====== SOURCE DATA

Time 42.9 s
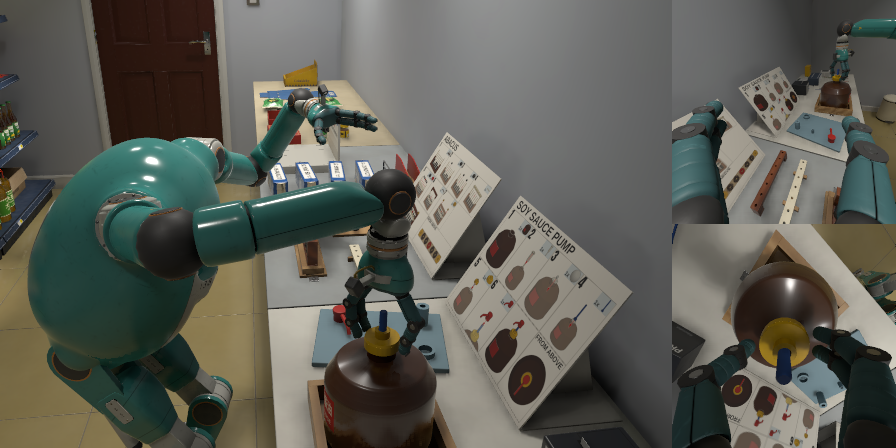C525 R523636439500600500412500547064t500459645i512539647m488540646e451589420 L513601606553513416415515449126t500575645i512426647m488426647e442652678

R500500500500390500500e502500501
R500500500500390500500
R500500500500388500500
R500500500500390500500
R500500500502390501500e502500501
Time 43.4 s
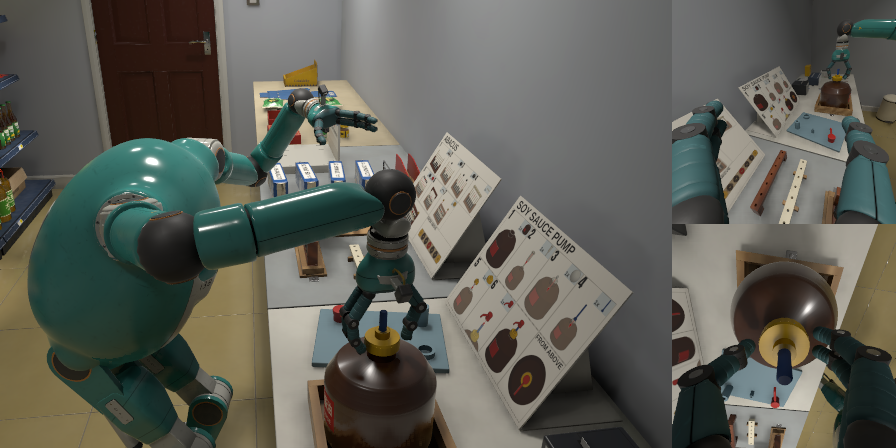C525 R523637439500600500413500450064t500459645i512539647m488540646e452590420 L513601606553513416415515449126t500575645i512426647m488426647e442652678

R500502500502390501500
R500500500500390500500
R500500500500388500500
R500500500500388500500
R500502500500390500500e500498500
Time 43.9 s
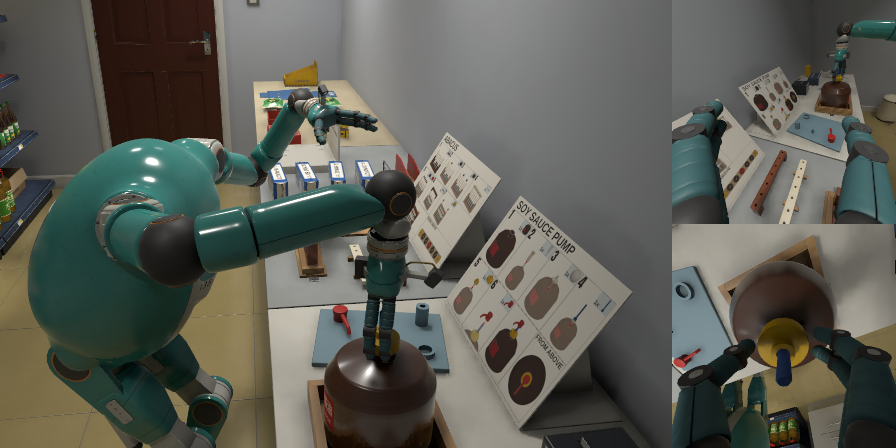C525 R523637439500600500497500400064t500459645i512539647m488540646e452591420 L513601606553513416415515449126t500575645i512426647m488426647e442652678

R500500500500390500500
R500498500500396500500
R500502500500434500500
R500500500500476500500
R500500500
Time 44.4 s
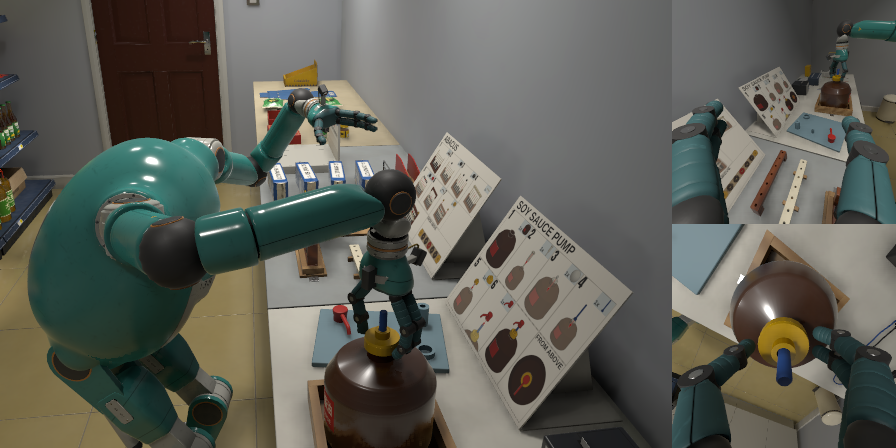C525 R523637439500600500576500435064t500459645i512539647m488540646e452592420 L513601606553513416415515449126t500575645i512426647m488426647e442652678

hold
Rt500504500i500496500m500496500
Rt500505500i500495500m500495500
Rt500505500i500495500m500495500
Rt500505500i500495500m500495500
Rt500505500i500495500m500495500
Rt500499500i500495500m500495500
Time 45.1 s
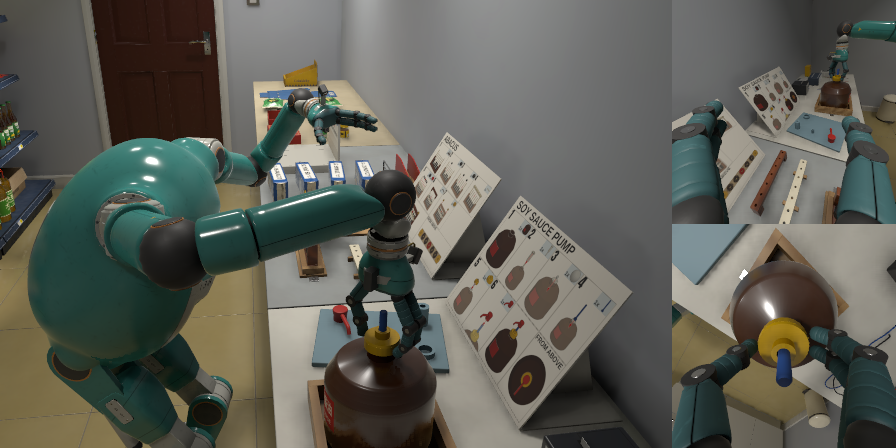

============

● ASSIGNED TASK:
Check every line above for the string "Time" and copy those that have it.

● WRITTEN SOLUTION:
Time 42.9 s
Time 43.4 s
Time 43.9 s
Time 44.4 s
Time 45.1 s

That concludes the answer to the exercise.